Wachovia, Puerto Rico Join Forces

Wachovia Securities will now serve as the lead manager on Puerto Rico's upcoming $1 billion general obligation refinancing, replacing the deal's former underwriter, UBS Securities LLC.

The refunding and conversion sale comes at a time while officials are also reviewing six responses to the commonwealth's request for qualifications on a potential 75-year lease on Route 22, and another upcoming taxable pension deal set to price in the island's local market.

Puerto Rico officials began looking for a new banker for the GO transaction after UBS announced in early May that it would be ending its municipal banking business. Also working on the deal are Lehman Brothers and Goldman, Sachs & Co as co-senior managers. In addition, the sale will remove the island from the auction-rate market as $200 million of the $1 billion will convert auction-rate bonds into variable rate demand bonds.

Jorge Irizarry, president of the Government Development Bank for Puerto Rico, the commonwealth's financial adviser, said the structure of the deal will remain the same and the change in firms will not tag on additional pricing expenses for Puerto Rico.

"We continue to operate with our normal costs that we had established previously with the existing syndicate and so we maintain our conditions where they were," Irizarry said. "I don't see any additional costs related to what's happened in the banking industry."

Wachovia will price the public improvement GO bonds on July 1. The deal will convert auction-rate Series 2004B1-4 bonds totaling $200 million, which are already insured by Financial Security Assurance Inc., into variable-rate mode or refinance the debt into fixed-rate bonds. In addition, Dexia SA will provide extra liquidity on the bonds.

Along with the auction-rate bonds, the commonwealth will refund a portion of its 2003 C put bonds which are currently in a fixed-rate mode but will convert into floating-rate debt on July 1 and switch a portion of the debt back into fixed-rate bonds while attaching some of the variable-rate bonds to a floating-to-fixed swap agreement that will offer the island a synthetic fixed rate.

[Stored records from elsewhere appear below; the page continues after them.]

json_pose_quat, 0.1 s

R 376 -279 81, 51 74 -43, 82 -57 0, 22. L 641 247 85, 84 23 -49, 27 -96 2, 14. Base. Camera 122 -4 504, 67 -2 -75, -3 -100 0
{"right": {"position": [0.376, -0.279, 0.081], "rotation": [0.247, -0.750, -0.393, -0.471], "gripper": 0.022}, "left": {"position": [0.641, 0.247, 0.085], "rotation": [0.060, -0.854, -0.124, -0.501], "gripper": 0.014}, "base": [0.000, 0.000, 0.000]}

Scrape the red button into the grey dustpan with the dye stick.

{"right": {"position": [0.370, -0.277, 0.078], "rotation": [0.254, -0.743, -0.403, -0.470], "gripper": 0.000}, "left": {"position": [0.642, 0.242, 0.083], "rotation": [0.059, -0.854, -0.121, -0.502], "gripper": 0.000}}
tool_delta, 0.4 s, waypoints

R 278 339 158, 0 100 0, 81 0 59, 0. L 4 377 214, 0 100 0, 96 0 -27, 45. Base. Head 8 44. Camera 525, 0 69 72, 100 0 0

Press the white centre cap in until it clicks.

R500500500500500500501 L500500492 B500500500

Sidley Austin LLP is bond counsel on the deal. Puerto Rico carries Baa3 and BBB-minus ratings from Moody's Investors Service and Standard & Poor's, respectively.

Along with exiting the auction-rate market, Puerto Rico officials are working on a potential 50-year public private partnership on Route 22, the island's busiest toll road. Irizarry said the GDB received six submissions in response to the commonwealth's RFQ, although he declined to identify the interested parties, and the bank anticipates the bidding process to occur by early Fall.

Global Via Infrastructure announced in a press release that it filed a proposal with the Commonwealth on the toll road. GVI is a joint venture between Spain's FCC Construccion SA and Corporacian Financiera Caja de Madrid, and is also a potential bidder on a 78-mile toll road in South Florida known as Alligator Alley.

Among other companies in the infrastructure investment market, Australia's Macquarie Capital Group Ltd., which also responded to Florida's RFQ, declined to comment on whether it submitted a proposal on Puerto Rico's Route 22.

Patrick Rhode, vice president for corporate affairs at Cintra Concesiones de Infrastructuras de Transporte SA, said in regard to the firm bidding on Route 22 that "we are reviewing the opportunity at this time." Spain's Cintra filed a response to the potential Alligator Alley P3 in a joint consortium with Goldman.

Transurban Group from Australia did not respond to Puerto Rico or Florida's RFQ. The company, along with Goldman, was the second-highest bidder at $12.1 billion in the Pennsylvania Turnpike's 75-year concession agreement, losing out last month to the joint consortium Citi/Abertis against its $12.8 billion offer. Transurban spokeswoman, Anne Scapetis said the firm will not bid on Route 22 at this time.

"We are aware of the procurement, but at this stage do not have any plans to participate," she said.

In looking at Puerto Rico's taxable pension bond sales, the island is gearing up for another local pension deal within the next two weeks for $400 million to $500 million. Irizarry said there are no immediate plans to offer pension bonds on the mainland. Merrill Lynch & Co. is the banker on Puerto Rico's global pension bonds.

"We're looking into market conditions and we may hold investor meetings to further gage the market, but really we're still waiting to see how the market continues to improve, hopefully, [in terms of] demand, liquidity and the whole thing," Irizarry said. "So we don't have any decision yet regarding a global issuance."

This will be the island's third local pension bond deal to date, following a $1.5 billion offering in January and a $1 billion transaction in early June. As officials anticipate selling $7 billion of pension bonds, in total, the more the commonwealth's sells locally, the less it will offer in the U.S. market.